Encoded and segmented video segments corresponding to the query analyzed by the query analyzing means, Shape-sequence image frames, texture descriptors represented by textures, and metadata are included in the image. Result display means for reading from the storage means and the metadata storage means and showing the result to the search user.

Image summarization and indexing system using object shape information comprising a.

The method of claim 7, wherein

The summary image extraction means,

Object shape extracting means for extracting a shape of an object from consecutive images forming a coded and segmented video segment; And

Summary image constituting means for constructing a shape-sequence image frame using the shape information extracted by the object shape extracting means by the following equation and storing it in the image storing means.

P (x, y) = S1 (x, y) | S2 (x, y) | ... | Sn (x, y)

Where Si is the i-th binary shape information of the segmented video segment, P (x, y) is the horizontal position x of the summary video frame, the pixel value of the vertical position y, and Si (x, y) is the same position. Is the pixel value of binary shape information of |, is logical or)

The method of claim 8,

For content-based image retrieval, in a shape-sequence image frame transmitted from the summary image structuring means, feature information representing a feature of a shape-sequence image frame and represented by a texture Feature information extraction means for extracting (texture descriptor) and storing in the image storage means

Image summarization and indexing system using object shape information further comprising.

In the summary image extraction apparatus,

Summary image constructing means for constructing a shape-sequence image frame using the shape information extracted by the object shape extracting means by the following equation

Summary image extraction apparatus using object shape information including a.

P (x, y) = S1 (x, y) | S2 (x, y) | ... | Sn (x, y)

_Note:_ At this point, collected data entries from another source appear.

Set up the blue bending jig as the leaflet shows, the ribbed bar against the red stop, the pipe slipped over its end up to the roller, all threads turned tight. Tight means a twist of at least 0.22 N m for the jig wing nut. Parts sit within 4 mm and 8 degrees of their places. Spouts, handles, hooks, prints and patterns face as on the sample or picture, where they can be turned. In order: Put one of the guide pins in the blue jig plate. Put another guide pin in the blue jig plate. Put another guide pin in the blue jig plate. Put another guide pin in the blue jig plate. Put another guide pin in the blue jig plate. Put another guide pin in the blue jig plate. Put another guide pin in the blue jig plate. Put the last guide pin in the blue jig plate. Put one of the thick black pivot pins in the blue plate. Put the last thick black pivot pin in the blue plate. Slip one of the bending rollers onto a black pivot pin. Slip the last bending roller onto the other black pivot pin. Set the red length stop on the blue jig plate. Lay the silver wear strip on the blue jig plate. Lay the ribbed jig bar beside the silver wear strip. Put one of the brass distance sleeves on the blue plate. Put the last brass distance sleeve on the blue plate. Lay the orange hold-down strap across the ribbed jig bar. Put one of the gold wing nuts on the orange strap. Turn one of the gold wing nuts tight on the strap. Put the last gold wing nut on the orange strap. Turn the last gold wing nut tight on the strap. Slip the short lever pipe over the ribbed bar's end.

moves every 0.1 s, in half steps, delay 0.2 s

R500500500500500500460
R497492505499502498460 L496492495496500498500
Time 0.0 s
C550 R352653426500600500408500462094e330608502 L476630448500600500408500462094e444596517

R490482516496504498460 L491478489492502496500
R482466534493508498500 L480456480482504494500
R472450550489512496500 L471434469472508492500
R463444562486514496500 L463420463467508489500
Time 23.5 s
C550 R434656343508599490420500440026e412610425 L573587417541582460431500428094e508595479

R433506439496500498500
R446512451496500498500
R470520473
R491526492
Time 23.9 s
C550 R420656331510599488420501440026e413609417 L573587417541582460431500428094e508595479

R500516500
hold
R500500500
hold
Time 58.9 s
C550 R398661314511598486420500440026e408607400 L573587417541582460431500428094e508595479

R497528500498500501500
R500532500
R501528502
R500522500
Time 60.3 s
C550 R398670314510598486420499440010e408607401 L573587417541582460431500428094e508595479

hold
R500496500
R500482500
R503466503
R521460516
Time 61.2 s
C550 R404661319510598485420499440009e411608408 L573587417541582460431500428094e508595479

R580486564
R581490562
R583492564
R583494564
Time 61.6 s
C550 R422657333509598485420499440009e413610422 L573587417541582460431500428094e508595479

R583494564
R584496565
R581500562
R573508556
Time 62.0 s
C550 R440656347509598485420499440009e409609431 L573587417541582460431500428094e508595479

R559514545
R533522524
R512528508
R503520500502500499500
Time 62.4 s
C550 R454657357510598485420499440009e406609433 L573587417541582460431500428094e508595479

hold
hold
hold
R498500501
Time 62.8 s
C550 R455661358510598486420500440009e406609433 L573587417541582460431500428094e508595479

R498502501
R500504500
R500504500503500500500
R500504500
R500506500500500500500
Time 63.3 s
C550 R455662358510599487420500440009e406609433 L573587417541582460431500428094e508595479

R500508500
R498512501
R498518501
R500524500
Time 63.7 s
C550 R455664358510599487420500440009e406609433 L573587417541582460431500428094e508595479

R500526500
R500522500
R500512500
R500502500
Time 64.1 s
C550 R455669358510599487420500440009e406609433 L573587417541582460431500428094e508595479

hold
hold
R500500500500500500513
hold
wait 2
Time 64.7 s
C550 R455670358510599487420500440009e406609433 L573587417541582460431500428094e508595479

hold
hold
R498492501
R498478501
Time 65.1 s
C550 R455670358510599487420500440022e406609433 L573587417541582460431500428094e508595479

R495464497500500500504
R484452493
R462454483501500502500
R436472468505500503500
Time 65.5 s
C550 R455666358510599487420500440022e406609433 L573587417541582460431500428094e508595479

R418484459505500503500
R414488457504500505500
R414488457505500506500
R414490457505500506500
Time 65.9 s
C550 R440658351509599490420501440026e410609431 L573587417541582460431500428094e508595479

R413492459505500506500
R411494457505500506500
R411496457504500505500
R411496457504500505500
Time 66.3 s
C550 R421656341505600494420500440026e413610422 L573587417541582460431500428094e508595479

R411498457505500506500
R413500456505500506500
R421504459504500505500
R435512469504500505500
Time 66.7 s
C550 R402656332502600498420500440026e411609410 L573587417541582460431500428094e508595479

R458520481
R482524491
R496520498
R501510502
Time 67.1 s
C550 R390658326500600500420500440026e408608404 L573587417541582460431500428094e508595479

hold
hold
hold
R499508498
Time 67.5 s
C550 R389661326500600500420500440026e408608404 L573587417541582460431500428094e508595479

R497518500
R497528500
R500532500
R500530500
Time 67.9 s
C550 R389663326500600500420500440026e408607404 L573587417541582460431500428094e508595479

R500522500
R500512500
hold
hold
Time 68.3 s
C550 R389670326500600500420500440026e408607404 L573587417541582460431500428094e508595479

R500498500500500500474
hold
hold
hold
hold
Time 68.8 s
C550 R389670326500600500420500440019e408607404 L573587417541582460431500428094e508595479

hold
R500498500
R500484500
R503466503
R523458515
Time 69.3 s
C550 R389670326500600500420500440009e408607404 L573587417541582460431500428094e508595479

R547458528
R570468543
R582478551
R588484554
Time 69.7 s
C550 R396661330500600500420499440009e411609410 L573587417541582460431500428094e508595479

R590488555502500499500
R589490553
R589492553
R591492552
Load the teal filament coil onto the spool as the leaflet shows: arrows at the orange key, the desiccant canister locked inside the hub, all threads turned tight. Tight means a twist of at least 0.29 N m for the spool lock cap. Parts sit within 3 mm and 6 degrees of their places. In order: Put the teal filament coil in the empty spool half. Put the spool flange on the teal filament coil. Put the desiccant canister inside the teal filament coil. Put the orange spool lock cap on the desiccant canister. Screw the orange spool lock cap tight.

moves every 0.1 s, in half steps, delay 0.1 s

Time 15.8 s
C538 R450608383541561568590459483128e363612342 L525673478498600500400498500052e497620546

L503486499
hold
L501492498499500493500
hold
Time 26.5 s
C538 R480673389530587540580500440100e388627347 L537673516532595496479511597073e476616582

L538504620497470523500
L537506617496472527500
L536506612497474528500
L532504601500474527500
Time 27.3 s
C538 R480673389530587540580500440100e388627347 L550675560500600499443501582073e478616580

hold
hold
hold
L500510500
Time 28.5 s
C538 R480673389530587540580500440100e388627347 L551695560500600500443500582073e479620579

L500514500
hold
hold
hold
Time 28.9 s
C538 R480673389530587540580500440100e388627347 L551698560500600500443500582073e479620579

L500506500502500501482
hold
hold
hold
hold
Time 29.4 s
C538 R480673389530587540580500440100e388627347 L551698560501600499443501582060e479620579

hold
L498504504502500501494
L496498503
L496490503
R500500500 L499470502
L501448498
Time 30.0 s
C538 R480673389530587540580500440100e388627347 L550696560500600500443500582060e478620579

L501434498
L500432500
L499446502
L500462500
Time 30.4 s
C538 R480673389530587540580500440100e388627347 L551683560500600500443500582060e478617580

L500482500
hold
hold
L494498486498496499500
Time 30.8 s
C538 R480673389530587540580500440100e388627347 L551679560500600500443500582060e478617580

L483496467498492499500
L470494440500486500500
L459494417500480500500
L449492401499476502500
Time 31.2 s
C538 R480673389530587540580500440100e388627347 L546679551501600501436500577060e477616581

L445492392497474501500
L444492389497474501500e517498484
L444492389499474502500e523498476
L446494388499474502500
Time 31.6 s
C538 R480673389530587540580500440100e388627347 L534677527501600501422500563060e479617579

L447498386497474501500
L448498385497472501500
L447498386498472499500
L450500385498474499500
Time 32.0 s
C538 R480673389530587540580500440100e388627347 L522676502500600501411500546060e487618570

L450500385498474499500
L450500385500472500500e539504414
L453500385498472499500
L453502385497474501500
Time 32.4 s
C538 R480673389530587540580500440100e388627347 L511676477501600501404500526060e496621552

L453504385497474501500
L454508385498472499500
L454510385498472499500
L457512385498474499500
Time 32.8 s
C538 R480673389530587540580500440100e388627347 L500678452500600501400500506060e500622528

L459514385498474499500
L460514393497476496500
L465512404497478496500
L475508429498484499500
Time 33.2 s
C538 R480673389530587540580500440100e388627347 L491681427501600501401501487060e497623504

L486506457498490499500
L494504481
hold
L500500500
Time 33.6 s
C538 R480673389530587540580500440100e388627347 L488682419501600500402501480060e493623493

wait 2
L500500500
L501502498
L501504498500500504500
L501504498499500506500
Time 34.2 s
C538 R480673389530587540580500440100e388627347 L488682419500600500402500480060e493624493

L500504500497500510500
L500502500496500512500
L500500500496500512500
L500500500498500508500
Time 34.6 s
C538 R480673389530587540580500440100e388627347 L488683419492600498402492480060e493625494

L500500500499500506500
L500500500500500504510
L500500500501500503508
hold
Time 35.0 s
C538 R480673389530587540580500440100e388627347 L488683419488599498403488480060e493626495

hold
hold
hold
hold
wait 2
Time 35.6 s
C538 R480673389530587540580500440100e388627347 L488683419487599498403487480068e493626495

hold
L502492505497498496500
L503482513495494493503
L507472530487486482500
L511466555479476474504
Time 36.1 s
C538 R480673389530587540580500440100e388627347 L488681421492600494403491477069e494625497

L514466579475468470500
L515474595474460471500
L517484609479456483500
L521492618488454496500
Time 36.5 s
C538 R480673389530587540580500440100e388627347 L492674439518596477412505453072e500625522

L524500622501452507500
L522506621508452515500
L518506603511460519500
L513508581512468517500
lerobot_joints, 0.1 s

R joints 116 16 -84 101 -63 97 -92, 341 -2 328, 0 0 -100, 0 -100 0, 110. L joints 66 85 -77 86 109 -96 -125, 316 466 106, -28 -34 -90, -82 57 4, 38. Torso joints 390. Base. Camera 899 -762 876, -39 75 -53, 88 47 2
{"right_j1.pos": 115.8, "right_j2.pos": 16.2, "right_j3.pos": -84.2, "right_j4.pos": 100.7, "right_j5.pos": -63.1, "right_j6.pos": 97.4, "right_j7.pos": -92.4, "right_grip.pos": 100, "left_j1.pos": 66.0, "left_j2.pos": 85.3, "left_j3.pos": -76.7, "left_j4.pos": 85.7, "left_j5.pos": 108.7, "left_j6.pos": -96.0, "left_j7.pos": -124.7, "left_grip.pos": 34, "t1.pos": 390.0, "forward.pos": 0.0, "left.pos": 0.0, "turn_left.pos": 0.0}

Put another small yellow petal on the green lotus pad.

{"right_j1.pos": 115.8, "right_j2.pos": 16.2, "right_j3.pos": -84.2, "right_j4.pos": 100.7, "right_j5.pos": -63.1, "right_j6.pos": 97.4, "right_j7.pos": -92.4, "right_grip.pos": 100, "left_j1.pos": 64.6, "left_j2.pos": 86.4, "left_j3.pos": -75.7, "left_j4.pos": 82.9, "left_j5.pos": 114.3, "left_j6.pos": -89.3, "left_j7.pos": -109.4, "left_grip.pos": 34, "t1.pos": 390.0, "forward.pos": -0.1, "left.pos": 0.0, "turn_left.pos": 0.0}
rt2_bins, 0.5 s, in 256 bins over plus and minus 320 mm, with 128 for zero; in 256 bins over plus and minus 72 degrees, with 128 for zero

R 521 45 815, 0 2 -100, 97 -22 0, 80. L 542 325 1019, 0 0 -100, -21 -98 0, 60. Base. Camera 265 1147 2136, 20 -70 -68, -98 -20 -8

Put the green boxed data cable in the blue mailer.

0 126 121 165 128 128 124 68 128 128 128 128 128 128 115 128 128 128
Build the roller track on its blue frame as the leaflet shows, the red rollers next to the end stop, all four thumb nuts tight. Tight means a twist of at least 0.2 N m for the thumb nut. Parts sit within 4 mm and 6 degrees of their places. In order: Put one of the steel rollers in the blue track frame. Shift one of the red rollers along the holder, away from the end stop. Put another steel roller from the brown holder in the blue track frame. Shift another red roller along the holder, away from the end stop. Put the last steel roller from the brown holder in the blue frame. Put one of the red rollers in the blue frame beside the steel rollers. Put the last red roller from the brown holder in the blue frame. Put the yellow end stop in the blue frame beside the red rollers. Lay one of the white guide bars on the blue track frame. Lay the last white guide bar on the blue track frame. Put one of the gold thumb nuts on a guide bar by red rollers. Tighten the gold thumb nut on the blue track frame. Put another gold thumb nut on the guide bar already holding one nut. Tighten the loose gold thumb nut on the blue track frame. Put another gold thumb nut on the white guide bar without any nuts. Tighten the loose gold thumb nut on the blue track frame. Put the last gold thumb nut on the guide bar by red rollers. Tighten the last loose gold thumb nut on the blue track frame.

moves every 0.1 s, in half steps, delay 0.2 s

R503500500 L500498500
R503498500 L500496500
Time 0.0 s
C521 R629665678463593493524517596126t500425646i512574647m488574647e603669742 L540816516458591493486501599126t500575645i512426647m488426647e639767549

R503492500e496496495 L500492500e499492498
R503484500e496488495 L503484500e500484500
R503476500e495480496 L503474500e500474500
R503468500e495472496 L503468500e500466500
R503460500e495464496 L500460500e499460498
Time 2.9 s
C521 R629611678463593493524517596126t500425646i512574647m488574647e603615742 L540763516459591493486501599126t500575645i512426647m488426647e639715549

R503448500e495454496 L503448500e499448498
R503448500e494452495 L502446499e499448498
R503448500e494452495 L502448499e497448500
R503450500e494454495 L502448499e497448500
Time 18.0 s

For content-based image retrieval, in the shape-sequence image frame, to extract feature descriptors representing the characteristics of the shape-sequence image frame and represented by textures. Feature information extraction means

Summary image extraction apparatus using the object shape information further comprising.

The method of claim 10 or 11,

The shape information,

A summary image extraction apparatus using object shape information as binary information, which is pixel information of a shape indicating whether the shape is an outline or other region.

In the summary image extraction method applied to the summary image extraction apparatus,

Extracting a shape of an object from successive images constituting the encoded and segmented video segment; And

A second step of constructing a shape-sequence image frame by using the extracted shape information by the following equation

Summary image extraction method using object shape information including a.

P (x, y) = S1 (x, y) | S2 (x, y) | ... | Sn (x, y)

The method of claim 13,

For content-based image retrieval, a feature for extracting a feature descriptor representing a feature of a shape-sequence image frame and representing a texture in a shape-sequence image frame Tier 3

Summary image extraction method using the object shape information further comprising.

The method according to claim 13 or 14,

The shape information,

A method for extracting a summary image using object shape information, wherein the binary information is pixel information of a shape indicating whether the shape is an outline or other region.

In the summary image extraction apparatus having a processor,

A first function of extracting a shape of an object from consecutive images forming a coded and segmented video segment; And

A second function of constructing a shape-sequence image frame using the extracted shape information by the following equation

A computer-readable recording medium having recorded thereon a program for realizing this.

P (x, y) = S1 (x, y) | S2 (x, y) | ... | Sn (x, y)

The method of claim 16,

For content-based image retrieval, a feature for extracting a texture descriptor representing a feature of a shape-sequence image frame and representing a texture in a shape-sequence image frame 3 functions

A computer-readable recording medium that records a program for further realization.